From: Tom Lane <tgl(at)sss(dot)pgh(dot)pa(dot)us>
To: Josh Berkus <josh(at)agliodbs(dot)com>
Cc: Kevin Brown <kevin(at)sysexperts(dot)com>, Postgres Performance <pgsql-performance(at)postgresql(dot)org>
Subject: Re: Column correlation drifts, index ignored again
Date: 2004-02-24 18:29:46
Message-ID: 23533.1077647386@sss.pgh.pa.us
Views: Raw Message | Whole Thread | Download mbox | Resend email
Thread:
Lists: pgsql-performance

Josh Berkus <josh(at)agliodbs(dot)com> writes:
> Kevin,
>> 1. set enable_seqscan = on
>> 2. set random_page_cost = <some really high value to force seqscans>
>> 3. EXPLAIN ANALYZE query
>> 4. record the ratio of estimated to actual scan times.
>> 5. set enable_seqscan = off
>> 6. set random_page_cost = <rough estimate of what it should be>
>> 7. EXPLAIN ANALYZE query
>> 8. record the actual index scan time(s)
>> 9. tweak random_page_cost
>> 10. EXPLAIN query
>> 11. If ratio of estimate to actual (recorded in step 8) is much
>> different than that recorded in step 4, then go back to step 9.
>> Reduce random_page_cost if the random ratio is larger than the
>> sequential ratio, increase if it's smaller.

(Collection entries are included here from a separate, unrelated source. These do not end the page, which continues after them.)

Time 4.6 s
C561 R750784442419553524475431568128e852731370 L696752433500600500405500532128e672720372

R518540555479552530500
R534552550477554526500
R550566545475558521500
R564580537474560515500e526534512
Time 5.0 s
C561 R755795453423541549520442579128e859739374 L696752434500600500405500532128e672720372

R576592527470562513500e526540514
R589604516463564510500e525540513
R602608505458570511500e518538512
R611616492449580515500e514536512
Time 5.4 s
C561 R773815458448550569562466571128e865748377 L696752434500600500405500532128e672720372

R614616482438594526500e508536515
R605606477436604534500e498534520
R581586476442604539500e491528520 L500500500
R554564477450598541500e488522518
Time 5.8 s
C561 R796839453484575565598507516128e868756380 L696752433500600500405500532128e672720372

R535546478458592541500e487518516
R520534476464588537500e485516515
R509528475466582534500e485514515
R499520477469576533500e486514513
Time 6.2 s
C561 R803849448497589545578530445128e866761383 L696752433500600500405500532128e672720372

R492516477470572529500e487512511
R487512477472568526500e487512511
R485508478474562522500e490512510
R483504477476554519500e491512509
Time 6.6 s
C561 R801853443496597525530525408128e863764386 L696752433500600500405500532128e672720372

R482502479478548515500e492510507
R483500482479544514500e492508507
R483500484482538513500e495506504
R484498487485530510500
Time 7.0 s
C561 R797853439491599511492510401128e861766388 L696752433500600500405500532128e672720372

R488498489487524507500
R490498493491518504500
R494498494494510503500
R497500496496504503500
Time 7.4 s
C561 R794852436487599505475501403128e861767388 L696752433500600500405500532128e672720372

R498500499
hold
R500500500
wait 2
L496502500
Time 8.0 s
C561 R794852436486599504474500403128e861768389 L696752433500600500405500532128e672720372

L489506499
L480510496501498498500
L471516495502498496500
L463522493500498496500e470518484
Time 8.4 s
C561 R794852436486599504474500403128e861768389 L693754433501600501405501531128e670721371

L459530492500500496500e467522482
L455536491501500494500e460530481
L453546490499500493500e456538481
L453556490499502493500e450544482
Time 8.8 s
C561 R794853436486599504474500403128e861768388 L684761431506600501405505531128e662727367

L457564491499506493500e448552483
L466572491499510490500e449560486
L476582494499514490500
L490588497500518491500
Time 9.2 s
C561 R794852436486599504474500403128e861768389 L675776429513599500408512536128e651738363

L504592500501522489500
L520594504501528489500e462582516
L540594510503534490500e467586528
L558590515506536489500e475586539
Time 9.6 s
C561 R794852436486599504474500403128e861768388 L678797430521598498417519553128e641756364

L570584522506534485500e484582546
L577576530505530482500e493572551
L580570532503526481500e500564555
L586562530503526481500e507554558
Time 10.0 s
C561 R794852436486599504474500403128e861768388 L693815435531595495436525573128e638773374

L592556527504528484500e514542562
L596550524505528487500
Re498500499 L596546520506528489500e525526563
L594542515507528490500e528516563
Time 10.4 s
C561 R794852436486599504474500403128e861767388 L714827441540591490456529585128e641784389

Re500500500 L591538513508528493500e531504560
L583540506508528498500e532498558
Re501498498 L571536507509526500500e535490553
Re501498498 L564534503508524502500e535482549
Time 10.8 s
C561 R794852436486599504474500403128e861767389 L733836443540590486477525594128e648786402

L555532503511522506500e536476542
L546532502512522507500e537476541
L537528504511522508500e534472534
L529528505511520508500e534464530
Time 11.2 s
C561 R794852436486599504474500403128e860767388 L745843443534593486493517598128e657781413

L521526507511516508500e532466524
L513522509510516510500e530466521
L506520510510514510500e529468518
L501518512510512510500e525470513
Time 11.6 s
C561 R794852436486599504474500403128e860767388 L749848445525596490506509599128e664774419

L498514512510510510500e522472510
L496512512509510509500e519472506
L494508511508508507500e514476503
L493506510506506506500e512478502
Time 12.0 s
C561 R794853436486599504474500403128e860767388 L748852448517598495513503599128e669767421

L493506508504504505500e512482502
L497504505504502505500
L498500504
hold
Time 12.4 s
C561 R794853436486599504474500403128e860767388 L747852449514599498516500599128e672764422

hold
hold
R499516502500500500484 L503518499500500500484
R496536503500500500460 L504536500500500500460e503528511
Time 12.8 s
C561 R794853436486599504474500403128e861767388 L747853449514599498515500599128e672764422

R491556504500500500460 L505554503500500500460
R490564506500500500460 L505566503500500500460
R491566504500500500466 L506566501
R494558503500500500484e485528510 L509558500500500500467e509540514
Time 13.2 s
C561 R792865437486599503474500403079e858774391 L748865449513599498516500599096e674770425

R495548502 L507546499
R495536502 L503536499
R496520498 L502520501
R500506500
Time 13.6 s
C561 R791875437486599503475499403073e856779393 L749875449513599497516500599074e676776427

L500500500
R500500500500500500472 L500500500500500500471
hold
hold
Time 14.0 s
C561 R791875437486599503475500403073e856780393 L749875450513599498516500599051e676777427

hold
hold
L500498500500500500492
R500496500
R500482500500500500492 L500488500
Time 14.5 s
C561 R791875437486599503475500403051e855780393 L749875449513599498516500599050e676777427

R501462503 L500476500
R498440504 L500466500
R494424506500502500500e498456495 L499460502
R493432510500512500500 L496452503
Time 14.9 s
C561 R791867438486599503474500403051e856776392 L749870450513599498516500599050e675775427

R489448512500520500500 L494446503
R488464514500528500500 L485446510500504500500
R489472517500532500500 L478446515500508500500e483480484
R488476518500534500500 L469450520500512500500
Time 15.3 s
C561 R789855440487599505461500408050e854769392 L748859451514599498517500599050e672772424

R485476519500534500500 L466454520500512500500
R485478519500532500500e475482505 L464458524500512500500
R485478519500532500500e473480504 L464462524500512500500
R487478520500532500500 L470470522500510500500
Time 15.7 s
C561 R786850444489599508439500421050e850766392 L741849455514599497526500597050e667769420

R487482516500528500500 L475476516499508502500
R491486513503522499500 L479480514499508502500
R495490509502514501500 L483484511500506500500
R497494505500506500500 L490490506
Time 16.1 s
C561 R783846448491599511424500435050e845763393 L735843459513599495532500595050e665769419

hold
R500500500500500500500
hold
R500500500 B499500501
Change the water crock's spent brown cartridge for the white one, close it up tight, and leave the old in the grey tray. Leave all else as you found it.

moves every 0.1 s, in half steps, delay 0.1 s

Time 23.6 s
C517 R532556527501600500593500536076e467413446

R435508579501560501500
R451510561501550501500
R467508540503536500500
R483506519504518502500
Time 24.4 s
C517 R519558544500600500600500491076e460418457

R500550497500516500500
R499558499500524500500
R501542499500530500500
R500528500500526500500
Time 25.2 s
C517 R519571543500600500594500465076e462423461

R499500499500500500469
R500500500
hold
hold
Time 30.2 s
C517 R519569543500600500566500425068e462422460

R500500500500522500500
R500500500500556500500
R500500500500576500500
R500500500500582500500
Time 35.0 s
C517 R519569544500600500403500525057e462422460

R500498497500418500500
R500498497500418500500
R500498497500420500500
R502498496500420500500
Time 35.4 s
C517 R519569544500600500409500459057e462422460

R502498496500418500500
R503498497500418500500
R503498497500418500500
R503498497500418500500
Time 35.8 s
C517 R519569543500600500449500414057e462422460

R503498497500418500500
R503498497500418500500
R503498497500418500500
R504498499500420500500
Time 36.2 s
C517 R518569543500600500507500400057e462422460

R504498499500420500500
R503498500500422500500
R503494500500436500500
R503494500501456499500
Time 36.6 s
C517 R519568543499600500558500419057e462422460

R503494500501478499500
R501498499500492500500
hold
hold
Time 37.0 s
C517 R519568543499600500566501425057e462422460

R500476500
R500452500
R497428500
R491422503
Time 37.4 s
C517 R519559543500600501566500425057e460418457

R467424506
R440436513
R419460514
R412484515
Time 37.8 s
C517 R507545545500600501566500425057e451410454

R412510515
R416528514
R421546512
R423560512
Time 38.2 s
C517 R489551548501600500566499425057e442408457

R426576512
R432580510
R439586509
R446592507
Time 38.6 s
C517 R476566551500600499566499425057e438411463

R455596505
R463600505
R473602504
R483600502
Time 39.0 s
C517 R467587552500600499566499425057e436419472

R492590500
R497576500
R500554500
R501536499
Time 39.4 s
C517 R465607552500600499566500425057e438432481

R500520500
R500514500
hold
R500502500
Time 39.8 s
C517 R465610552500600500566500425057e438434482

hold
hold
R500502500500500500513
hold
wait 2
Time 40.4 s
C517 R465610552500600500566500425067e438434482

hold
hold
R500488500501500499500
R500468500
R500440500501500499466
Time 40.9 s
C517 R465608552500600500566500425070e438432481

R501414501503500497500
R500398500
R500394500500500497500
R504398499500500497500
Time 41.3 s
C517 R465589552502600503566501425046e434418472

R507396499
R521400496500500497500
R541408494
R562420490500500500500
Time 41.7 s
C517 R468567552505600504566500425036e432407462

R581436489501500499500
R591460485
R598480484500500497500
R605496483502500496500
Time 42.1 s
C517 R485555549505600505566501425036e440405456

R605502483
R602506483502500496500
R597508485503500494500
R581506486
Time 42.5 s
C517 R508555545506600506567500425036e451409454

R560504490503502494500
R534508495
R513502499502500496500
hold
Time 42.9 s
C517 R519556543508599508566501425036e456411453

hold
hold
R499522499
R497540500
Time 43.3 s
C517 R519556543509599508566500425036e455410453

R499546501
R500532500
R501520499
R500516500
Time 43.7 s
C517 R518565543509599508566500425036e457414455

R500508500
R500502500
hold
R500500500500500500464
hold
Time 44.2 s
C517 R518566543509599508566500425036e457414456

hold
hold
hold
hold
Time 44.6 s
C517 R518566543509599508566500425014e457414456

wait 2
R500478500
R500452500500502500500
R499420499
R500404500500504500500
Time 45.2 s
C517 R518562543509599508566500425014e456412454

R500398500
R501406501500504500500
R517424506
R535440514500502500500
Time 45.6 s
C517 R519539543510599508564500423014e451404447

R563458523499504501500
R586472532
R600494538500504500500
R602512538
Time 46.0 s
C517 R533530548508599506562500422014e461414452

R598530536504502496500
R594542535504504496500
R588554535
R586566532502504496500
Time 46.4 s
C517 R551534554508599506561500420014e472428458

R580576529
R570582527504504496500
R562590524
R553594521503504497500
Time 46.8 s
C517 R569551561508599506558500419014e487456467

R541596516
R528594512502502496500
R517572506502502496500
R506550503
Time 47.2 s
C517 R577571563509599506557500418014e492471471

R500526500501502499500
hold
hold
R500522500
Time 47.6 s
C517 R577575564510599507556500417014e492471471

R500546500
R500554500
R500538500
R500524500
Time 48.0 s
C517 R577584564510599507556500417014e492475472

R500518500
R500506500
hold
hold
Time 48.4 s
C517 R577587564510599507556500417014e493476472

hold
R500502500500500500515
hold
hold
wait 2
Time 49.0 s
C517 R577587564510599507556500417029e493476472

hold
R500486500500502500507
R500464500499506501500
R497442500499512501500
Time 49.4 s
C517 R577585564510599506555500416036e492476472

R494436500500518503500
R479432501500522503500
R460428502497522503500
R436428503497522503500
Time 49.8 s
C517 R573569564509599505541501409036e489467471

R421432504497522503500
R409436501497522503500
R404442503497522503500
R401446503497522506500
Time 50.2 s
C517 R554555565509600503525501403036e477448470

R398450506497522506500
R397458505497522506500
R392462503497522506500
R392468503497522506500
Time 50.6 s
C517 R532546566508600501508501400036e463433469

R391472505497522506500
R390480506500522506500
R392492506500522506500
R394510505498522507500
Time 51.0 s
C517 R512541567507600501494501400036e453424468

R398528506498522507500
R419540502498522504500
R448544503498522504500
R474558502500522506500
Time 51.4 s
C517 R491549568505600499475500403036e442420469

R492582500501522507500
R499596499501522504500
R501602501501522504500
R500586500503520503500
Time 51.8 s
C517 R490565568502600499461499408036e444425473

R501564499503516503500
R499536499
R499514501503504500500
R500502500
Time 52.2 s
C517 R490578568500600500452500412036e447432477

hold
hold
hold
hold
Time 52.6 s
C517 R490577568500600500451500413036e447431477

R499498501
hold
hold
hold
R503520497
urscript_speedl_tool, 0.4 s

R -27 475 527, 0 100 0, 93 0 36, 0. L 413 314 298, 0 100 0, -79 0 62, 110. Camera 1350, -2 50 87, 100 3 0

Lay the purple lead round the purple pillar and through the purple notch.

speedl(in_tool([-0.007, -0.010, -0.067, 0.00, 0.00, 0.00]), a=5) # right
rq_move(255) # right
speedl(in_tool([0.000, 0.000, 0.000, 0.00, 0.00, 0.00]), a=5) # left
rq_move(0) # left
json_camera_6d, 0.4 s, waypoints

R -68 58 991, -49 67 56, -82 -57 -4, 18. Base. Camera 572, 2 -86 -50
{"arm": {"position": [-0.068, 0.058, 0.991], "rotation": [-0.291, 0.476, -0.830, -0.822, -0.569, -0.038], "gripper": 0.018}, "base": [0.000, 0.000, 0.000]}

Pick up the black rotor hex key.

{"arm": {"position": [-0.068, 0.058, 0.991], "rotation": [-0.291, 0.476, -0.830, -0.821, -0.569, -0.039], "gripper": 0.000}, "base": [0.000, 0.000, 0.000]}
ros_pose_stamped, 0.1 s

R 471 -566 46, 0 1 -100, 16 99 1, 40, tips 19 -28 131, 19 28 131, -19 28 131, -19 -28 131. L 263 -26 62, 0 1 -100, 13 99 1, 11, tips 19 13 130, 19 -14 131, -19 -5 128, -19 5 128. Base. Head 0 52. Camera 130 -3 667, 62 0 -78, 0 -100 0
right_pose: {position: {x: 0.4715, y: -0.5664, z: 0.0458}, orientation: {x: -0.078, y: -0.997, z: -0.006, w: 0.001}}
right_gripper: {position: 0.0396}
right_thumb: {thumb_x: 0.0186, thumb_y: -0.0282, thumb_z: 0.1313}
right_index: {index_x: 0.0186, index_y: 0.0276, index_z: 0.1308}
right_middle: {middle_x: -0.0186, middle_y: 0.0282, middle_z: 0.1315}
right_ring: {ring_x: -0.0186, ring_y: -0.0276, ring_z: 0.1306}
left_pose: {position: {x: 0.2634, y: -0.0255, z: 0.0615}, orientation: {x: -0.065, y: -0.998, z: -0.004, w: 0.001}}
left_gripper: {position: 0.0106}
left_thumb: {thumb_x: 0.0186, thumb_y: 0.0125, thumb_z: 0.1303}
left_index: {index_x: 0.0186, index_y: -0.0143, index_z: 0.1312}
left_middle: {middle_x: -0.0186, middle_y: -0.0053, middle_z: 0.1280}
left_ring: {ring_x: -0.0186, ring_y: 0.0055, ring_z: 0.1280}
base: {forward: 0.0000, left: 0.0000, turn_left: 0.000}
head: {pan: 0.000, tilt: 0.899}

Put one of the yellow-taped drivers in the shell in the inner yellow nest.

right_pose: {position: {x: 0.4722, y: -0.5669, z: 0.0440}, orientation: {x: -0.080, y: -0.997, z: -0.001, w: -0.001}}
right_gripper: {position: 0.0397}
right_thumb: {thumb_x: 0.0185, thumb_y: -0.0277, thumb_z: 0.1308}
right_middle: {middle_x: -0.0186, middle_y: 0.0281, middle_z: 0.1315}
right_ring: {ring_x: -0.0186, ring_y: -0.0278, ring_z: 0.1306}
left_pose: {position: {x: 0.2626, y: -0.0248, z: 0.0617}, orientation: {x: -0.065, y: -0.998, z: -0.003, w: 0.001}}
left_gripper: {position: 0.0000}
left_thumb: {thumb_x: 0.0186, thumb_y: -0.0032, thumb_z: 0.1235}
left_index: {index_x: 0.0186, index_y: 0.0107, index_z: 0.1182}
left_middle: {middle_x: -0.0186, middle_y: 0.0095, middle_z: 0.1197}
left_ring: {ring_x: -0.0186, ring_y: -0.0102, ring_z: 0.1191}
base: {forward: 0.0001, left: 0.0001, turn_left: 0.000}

> Nice, we ought to post that somewhere people can find it in the future.

If we post it as recommended procedure we had better put big caveat
notices on it. The pitfalls with doing this are:

1. If you repeat the sequence exactly as given, you will be homing in on
a RANDOM_PAGE_COST that describes your system's behavior with a fully
cached query. It is to be expected that you will end up with 1.0 or
something very close to it. The only way to avoid that is to use a
query that is large enough to blow out your kernel's RAM cache; which of
course will take long enough that iterating step 10 will be no fun,
and people will be mighty tempted to take shortcuts.

2. Of course, you are computing a RANDOM_PAGE_COST that is relevant to
just this single query. Prudence would suggest repeating the process
with several different queries and taking some sort of average.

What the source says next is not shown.